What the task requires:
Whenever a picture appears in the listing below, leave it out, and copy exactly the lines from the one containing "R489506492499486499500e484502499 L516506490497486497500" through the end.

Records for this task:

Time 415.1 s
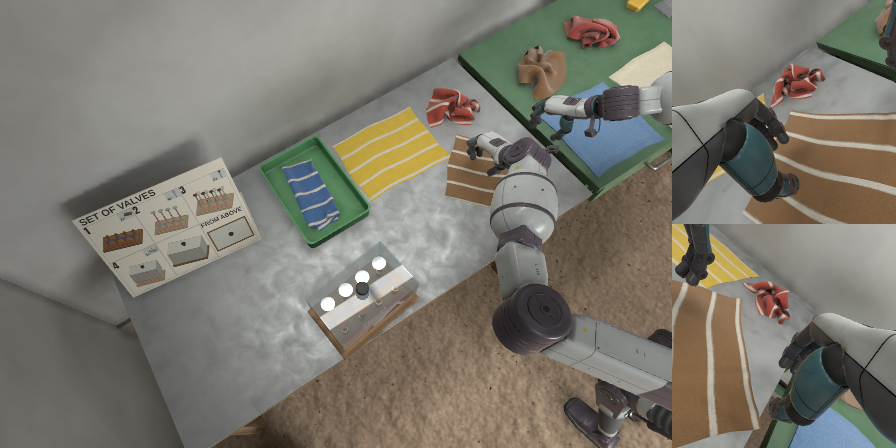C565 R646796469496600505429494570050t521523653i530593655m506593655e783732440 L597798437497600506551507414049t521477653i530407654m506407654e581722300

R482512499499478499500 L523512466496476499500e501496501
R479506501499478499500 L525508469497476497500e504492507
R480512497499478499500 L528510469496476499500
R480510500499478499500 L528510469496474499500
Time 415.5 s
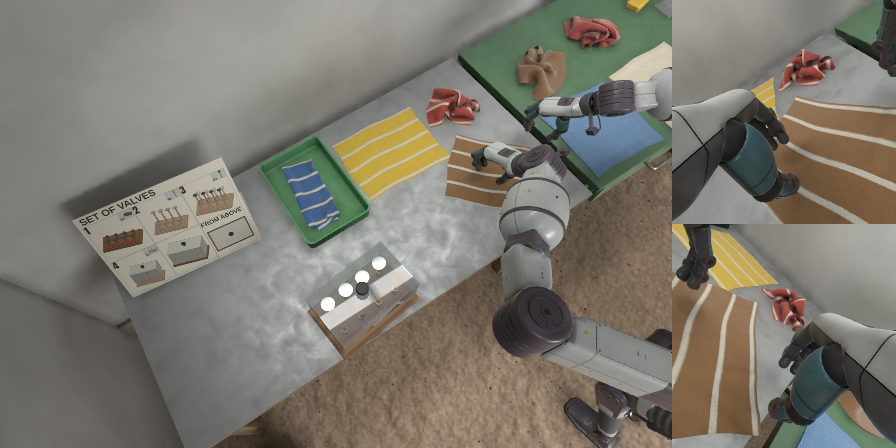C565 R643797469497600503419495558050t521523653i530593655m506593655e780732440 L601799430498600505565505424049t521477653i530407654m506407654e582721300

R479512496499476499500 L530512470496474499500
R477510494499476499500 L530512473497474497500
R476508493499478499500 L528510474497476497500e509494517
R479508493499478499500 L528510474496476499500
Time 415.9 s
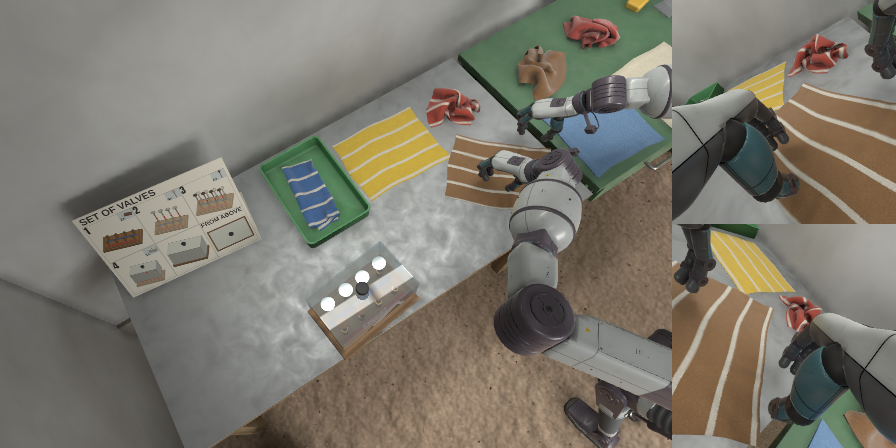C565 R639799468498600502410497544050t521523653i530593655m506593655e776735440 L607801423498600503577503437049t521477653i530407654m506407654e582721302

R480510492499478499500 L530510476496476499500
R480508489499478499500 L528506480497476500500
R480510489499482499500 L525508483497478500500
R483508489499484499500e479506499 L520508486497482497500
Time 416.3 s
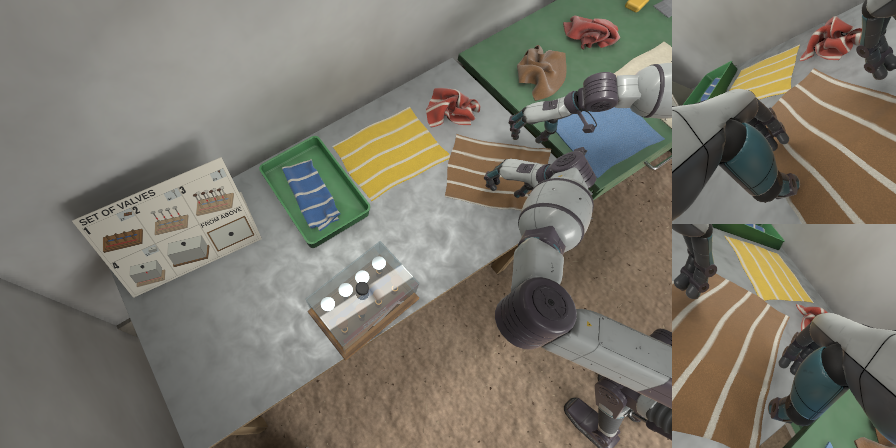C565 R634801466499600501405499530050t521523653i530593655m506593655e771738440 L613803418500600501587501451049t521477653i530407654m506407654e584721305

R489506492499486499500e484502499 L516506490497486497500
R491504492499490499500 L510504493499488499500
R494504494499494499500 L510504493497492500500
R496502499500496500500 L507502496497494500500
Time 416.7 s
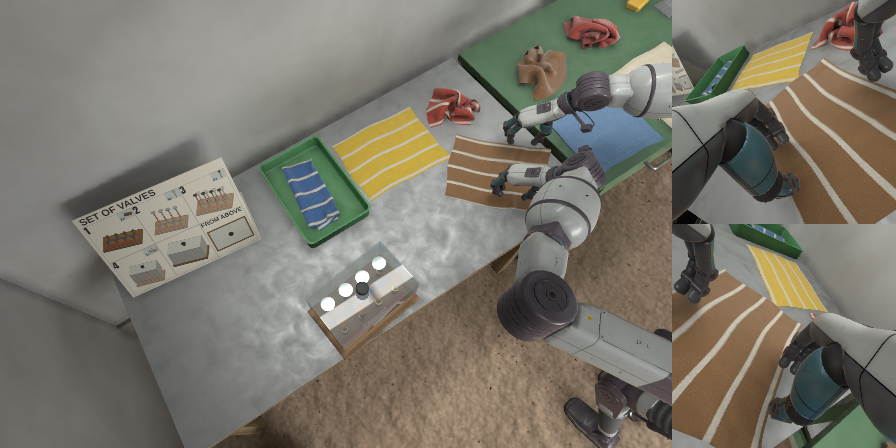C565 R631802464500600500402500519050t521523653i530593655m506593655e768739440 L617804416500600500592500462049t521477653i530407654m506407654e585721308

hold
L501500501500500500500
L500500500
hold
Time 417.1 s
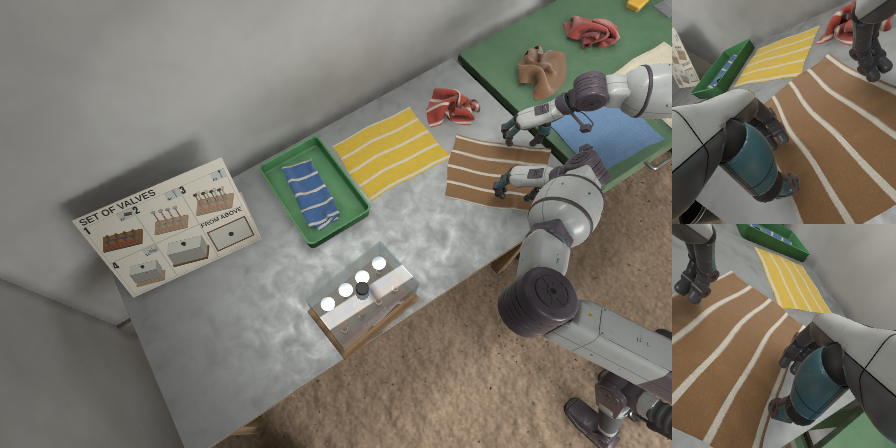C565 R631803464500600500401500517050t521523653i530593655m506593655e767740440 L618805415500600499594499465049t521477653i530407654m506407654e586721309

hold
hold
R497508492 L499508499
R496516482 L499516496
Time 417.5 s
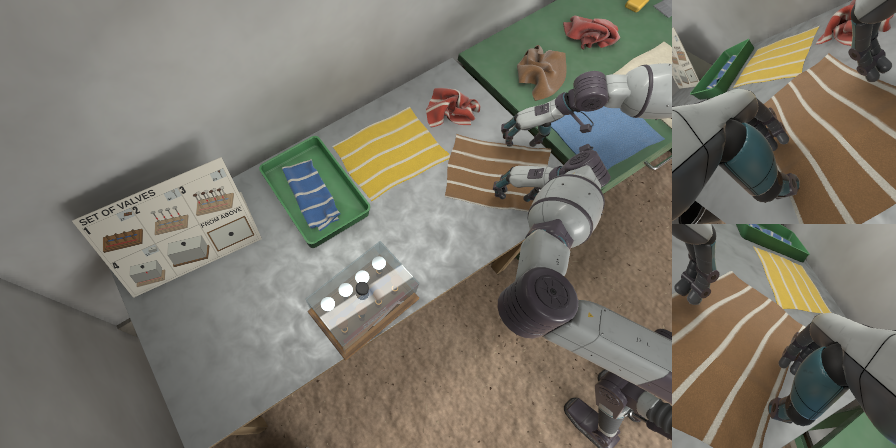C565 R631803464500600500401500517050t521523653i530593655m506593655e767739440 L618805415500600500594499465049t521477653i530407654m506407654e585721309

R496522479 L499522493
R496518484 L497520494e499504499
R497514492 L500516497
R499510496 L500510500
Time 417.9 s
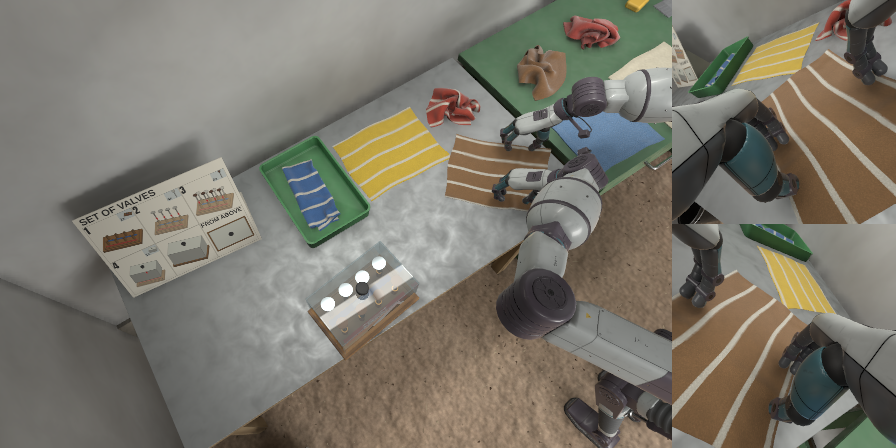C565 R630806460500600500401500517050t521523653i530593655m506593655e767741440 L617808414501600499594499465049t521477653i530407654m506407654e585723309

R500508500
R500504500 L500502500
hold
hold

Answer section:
R489506492499486499500e484502499 L516506490497486497500
R491504492499490499500 L510504493499488499500
R494504494499494499500 L510504493497492500500
R496502499500496500500 L507502496497494500500
Time 416.7 s
C565 R631802464500600500402500519050t521523653i530593655m506593655e768739440 L617804416500600500592500462049t521477653i530407654m506407654e585721308

hold
L501500501500500500500
L500500500
hold
Time 417.1 s
C565 R631803464500600500401500517050t521523653i530593655m506593655e767740440 L618805415500600499594499465049t521477653i530407654m506407654e586721309

hold
hold
R497508492 L499508499
R496516482 L499516496
Time 417.5 s
C565 R631803464500600500401500517050t521523653i530593655m506593655e767739440 L618805415500600500594499465049t521477653i530407654m506407654e585721309

R496522479 L499522493
R496518484 L497520494e499504499
R497514492 L500516497
R499510496 L500510500
Time 417.9 s
C565 R630806460500600500401500517050t521523653i530593655m506593655e767741440 L617808414501600499594499465049t521477653i530407654m506407654e585723309

R500508500
R500504500 L500502500
hold
hold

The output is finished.